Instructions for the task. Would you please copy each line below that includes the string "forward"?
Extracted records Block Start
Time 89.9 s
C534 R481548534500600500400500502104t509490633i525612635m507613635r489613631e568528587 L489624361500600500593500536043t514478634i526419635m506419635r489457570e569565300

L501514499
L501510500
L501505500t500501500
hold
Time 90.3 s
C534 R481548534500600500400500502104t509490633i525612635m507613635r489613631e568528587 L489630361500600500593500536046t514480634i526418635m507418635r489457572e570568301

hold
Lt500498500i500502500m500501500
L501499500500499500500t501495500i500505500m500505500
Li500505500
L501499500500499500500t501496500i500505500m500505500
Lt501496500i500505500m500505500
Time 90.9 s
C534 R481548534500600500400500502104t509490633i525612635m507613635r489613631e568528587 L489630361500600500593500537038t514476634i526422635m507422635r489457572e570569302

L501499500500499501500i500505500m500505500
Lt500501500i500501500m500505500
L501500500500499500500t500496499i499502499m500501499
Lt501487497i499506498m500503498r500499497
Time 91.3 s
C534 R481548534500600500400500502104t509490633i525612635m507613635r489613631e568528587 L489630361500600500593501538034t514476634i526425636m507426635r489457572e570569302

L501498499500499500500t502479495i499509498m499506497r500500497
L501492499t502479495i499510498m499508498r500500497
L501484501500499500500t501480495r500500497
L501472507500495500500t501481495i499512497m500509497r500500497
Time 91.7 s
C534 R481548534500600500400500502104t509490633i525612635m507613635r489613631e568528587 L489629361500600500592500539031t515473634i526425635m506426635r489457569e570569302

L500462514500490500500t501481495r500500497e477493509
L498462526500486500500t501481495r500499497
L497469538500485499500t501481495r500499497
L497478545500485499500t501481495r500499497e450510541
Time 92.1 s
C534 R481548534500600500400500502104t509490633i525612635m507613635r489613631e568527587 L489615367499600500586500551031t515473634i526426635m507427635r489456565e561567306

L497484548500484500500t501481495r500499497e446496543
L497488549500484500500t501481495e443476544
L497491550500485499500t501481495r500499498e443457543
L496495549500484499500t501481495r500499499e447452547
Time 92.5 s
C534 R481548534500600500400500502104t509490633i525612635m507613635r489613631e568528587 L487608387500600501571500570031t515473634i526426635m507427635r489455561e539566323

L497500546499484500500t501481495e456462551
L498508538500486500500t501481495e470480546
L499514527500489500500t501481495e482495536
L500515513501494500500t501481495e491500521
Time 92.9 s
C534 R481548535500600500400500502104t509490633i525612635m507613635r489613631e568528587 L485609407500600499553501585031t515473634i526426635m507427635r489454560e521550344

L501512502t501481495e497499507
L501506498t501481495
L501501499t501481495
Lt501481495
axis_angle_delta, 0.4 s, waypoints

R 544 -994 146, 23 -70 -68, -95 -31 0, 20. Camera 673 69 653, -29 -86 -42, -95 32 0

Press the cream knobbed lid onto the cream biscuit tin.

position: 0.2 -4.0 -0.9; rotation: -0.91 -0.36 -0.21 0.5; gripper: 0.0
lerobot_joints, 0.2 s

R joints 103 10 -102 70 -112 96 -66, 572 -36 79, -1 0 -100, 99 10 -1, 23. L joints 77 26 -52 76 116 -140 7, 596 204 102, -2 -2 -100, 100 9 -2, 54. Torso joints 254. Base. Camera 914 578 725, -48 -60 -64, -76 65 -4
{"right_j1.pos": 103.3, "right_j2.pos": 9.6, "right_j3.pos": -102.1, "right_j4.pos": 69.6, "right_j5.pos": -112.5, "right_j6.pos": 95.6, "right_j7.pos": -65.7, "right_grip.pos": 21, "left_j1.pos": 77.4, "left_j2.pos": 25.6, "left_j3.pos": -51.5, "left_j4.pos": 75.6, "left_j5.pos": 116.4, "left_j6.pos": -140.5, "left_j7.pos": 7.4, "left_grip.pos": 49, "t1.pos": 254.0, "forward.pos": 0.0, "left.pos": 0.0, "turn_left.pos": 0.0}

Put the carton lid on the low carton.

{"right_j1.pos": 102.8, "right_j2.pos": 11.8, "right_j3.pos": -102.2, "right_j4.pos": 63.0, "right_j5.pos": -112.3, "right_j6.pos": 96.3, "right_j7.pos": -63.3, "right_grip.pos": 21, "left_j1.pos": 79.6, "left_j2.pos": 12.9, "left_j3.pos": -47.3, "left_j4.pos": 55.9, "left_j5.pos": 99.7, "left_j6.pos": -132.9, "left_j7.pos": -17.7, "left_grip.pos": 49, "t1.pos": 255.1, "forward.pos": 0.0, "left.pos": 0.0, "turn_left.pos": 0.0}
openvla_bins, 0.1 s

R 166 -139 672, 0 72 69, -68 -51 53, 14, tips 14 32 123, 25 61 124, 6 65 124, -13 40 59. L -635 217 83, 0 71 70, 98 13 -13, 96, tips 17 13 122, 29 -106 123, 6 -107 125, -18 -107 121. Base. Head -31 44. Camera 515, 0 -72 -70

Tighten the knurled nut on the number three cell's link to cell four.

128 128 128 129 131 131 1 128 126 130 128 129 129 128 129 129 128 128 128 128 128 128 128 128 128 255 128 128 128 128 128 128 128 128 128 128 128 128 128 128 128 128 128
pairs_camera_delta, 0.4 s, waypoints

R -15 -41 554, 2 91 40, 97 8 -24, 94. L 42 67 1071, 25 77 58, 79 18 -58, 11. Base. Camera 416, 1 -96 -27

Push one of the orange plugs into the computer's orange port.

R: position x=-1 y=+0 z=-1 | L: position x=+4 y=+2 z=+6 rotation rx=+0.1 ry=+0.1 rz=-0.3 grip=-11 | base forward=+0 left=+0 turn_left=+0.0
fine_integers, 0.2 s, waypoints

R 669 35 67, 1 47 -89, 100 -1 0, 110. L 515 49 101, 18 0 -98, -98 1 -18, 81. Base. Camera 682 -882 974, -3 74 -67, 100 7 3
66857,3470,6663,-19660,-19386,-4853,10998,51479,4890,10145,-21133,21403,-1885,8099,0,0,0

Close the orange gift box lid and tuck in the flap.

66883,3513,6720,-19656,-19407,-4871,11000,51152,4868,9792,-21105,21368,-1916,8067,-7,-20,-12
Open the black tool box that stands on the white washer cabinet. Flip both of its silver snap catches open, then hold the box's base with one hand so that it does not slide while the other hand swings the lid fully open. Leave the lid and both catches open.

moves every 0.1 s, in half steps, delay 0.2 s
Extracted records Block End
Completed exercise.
{"right_j1.pos": 103.3, "right_j2.pos": 9.6, "right_j3.pos": -102.1, "right_j4.pos": 69.6, "right_j5.pos": -112.5, "right_j6.pos": 95.6, "right_j7.pos": -65.7, "right_grip.pos": 21, "left_j1.pos": 77.4, "left_j2.pos": 25.6, "left_j3.pos": -51.5, "left_j4.pos": 75.6, "left_j5.pos": 116.4, "left_j6.pos": -140.5, "left_j7.pos": 7.4, "left_grip.pos": 49, "t1.pos": 254.0, "forward.pos": 0.0, "left.pos": 0.0, "turn_left.pos": 0.0}
{"right_j1.pos": 102.8, "right_j2.pos": 11.8, "right_j3.pos": -102.2, "right_j4.pos": 63.0, "right_j5.pos": -112.3, "right_j6.pos": 96.3, "right_j7.pos": -63.3, "right_grip.pos": 21, "left_j1.pos": 79.6, "left_j2.pos": 12.9, "left_j3.pos": -47.3, "left_j4.pos": 55.9, "left_j5.pos": 99.7, "left_j6.pos": -132.9, "left_j7.pos": -17.7, "left_grip.pos": 49, "t1.pos": 255.1, "forward.pos": 0.0, "left.pos": 0.0, "turn_left.pos": 0.0}
R: position x=-1 y=+0 z=-1 | L: position x=+4 y=+2 z=+6 rotation rx=+0.1 ry=+0.1 rz=-0.3 grip=-11 | base forward=+0 left=+0 turn_left=+0.0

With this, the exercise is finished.